La produzione di olio italiano è già stata messa a dura prova dalle difficili condizioni meteorologiche del 2017, tra gelate primaverili, caldo anomalo e scarse piogge. La raccolta delle olive è già cominciata, e in alcuni casi addirittura già terminata: ma a mettere ancora di più in crisi il settore olivicolo c’è l’arrivo sul mercato italiano di olio straniero, soprattutto tunisino che, grazie al regolamento comunitario del 2006, ha zero dazi. Solo a settembre sono arrivate dalla Tunisia 6.300 tonnellate di prodotto, mentre nei primi 15 giorni di ottobre è stato registrato l’ingresso di quasi 1.000 tonnellate di olio. Si parla di un periodo delicato per il settore dell’“oro verde”, cioè proprio quello della raccolta e produzione, quindi fondamentale per il rafforzamento di un mercato già abbastanza in crisi. Il Governo dovrebbe quindi pensare di sospendere, secondo Gennaro Sicolo, presidente del Consorzio Nazionale degli Olivicoltori, le importazioni di olio extracomunitario, soprattutto tunisino, nel periodo della raccolta e calendarizzare l’arrivo del prodotto nei mesi meno caldi per il settore.
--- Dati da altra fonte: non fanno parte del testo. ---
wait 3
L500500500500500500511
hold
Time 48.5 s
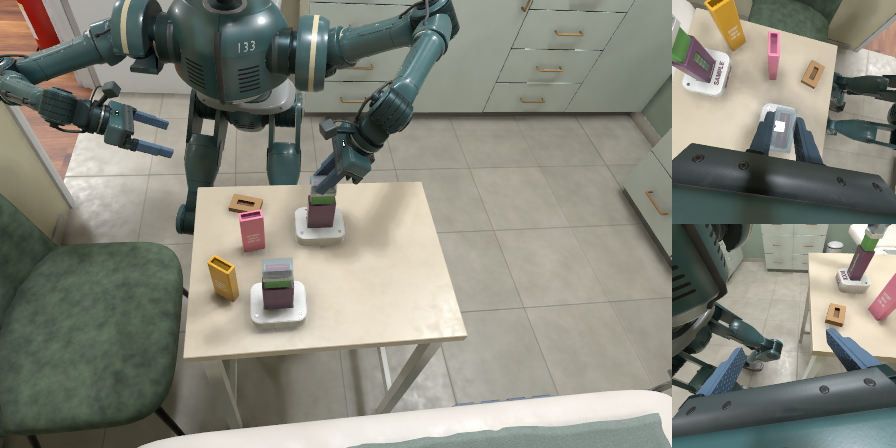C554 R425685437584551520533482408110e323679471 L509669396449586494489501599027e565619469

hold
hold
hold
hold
“Chiedo l’intervento del Ministro delle Politiche Agricole, Maurizio Martina, e del Ministro per lo Sviluppo Economico, Carlo Calenda, per sospendere nei periodi caldi della raccolta e della produzione, da ottobre a maggio, l’arrivo di oli extracomunitari sul nostro territorio”, ha evidenziato Sicolo. “Per coprire il nostro fabbisogno abbiamo bisogno di importare prodotto e l’Unione Europea ci impone di aiutare la Tunisia, lo capisco, ma, lasciando libere le grandi aziende di ritirare olio extracomunitario quando vogliono, si rischia seriamente di alterare il mercato e di mettere in difficoltà centinaia di migliaia di produttori con le rispettive famiglie. Inoltre, per tutelare i consumatori - conclude Sicolo - sono necessari controlli più efficaci sull’arrivo e sulla destinazione di questi oli, oltre che sulla tracciabilità e sulle indicazioni riportate in etichetta dalle aziende che ne fanno uso e abuso”.